Bicycles lining railings outside the Avon Gorge Hotel were an indication of the Green Party masses in Bristol to launch their national General Election campaign.
Leaders, candidates and supporters marked what they called a “defining moment” in politics as they gathered against a backdrop of the Clifton Suspension Bridge on Thursday and issued a rallying call to young people, with promises to fight for free education and affordable housing.
Co-leader Caroline Lucas met with rapturous applause from the party faithful as she argued it is future generations who will bear the brunt of a wrecked environment and said there has never been a greater need for the Green Party.
Education as a right rather than a privilege, votes for 16-year-olds, fighting for an end to the commercialisation of the NHS and a battle against a hard Brexit were top of the agenda for the party that has positioned itself as the “antidote to UKIP”.

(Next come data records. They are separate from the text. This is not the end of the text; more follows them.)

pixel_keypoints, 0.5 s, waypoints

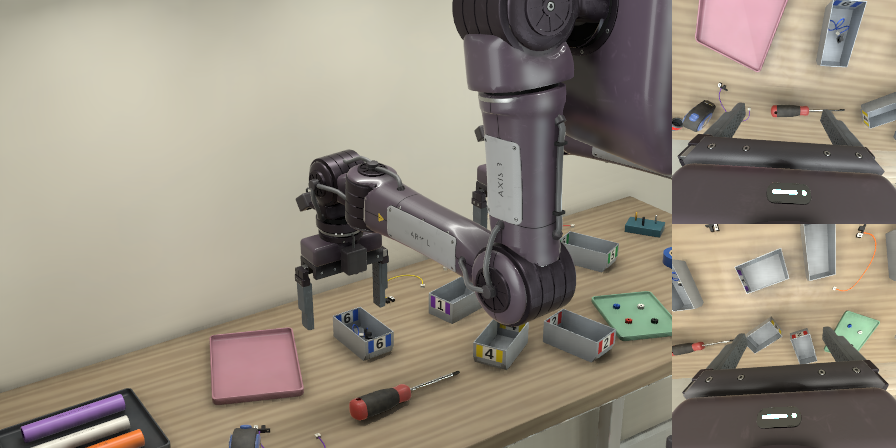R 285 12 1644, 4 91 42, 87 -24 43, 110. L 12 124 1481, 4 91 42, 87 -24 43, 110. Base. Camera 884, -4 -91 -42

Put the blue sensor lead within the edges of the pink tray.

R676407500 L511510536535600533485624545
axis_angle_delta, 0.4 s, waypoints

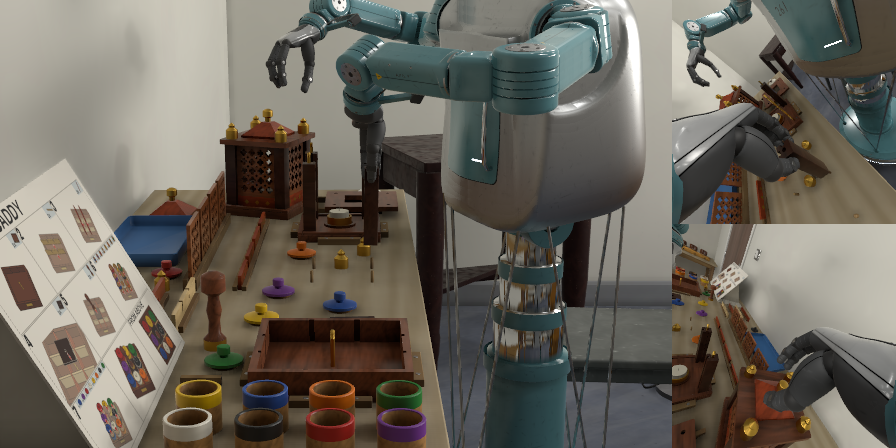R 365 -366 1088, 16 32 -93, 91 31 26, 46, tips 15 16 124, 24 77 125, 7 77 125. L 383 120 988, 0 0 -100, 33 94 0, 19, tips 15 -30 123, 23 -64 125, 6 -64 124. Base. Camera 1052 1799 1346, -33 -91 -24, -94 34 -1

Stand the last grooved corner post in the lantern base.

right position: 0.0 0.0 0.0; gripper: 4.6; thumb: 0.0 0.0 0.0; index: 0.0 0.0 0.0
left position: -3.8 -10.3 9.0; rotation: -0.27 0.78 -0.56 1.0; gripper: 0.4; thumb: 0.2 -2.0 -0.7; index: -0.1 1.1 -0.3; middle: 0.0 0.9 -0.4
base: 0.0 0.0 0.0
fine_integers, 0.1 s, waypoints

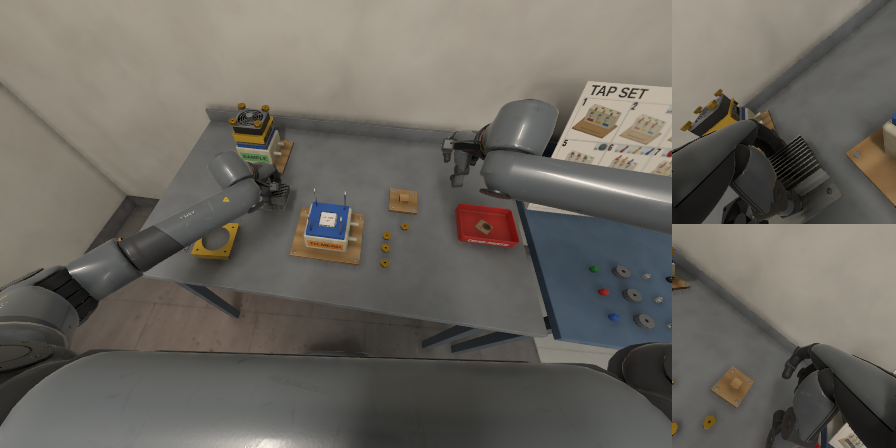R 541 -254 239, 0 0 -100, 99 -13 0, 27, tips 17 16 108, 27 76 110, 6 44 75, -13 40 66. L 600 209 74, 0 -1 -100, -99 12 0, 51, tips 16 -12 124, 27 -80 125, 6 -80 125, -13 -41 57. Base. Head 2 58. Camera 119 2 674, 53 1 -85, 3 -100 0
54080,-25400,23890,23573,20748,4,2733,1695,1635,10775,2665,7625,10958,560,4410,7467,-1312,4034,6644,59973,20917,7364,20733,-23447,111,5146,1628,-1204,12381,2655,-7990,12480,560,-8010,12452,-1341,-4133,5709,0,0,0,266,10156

The Greens were more prepared than most for Tuesday’s shock General Election announcement, having already named the candidates they will be fielding in Bristol.
With much of the party’s national hopes pinned on Molly Scott Cato who will stand against Labour’s Thangam Debbonaire in Bristol West, it was no surprise they chose the city to launch their General Election campaign.
Surrounded by supporters as young as two and from as far afield as Indonesia, Scott Cato, currently an MEP, called it the most important election in a generation as she pledged to fight for young people.
“We need votes at 16 now,” she said. “Last June, we saw a horrendous example of not giving votes to 16 and 17-year-olds with the Brexit referendum. This was a decision that will impact 16-year-olds for the rest of their lives and they had to sit back and watch.”
She argued the plight faced by young people, including crippling student debt and lack of affordable homes, is reflected in the wider population, adding that this is the party’s time to shine as she expressed confidence in her chances of winning and securing a place in the history books.
Lucas, the party’s only current MP, said: “Winning Bristol West is just within our grasp. It’s so important that people have chance to stand up for a genuinely progressive party.”
She added that young people have been betrayed in many ways, with the lack of affordable housing just one example of this.
Co-leader Jonathan Bartley spoke of a feeling of hope as he addressed the crowd. “This is a defining moment,” he said. “It’s not about the next five years, it’s about the next 50 years.
“We have got a Government that has listened to UKIP. UKIP has said jump and the government has said how high. We are the antidote to UKIP.”
The treasurer for the Indonesian Green Party, Dian Abraham, was among the supporters who made it to Bristol and he said global backing for the movement to preserve our environment and challenge the political elite is ever growing.
Debbonaire gained 36 per cent of the vote to win the Bristol West seat in the 2015 General Election, beating Green candidate Darren Hall, who secured 27 per cent, while former Lib Dem MP Stephen Williams received just 19 per cent of the votes.
Hall is currently the Green candidate competing against Williams in the metro mayor elections.
On her Westminster election chances, Scott Cato told Bristol24/7: “This is our time. We are determined to increase our parliamentary representation. It was an extraordinary result last time. I think we have broken the barrier. When you are on 27 per cent, we are as likely to win as anyone else.
“Bristol has always been a green city and this is the time for us, I am confident.”